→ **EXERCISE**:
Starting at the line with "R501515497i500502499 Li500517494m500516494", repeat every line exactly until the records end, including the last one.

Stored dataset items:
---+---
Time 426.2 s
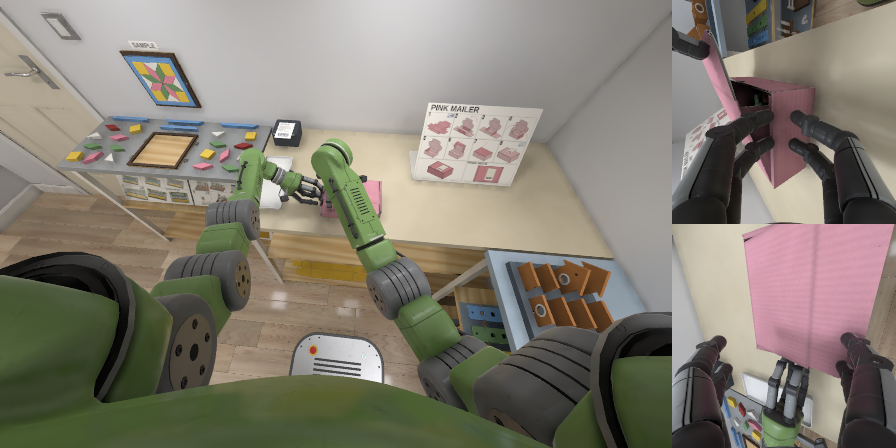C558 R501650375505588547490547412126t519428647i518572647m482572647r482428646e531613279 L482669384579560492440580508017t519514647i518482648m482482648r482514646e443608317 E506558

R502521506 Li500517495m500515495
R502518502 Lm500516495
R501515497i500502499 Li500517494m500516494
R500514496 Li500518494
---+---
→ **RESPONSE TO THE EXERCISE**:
R501515497i500502499 Li500517494m500516494
R500514496 Li500518494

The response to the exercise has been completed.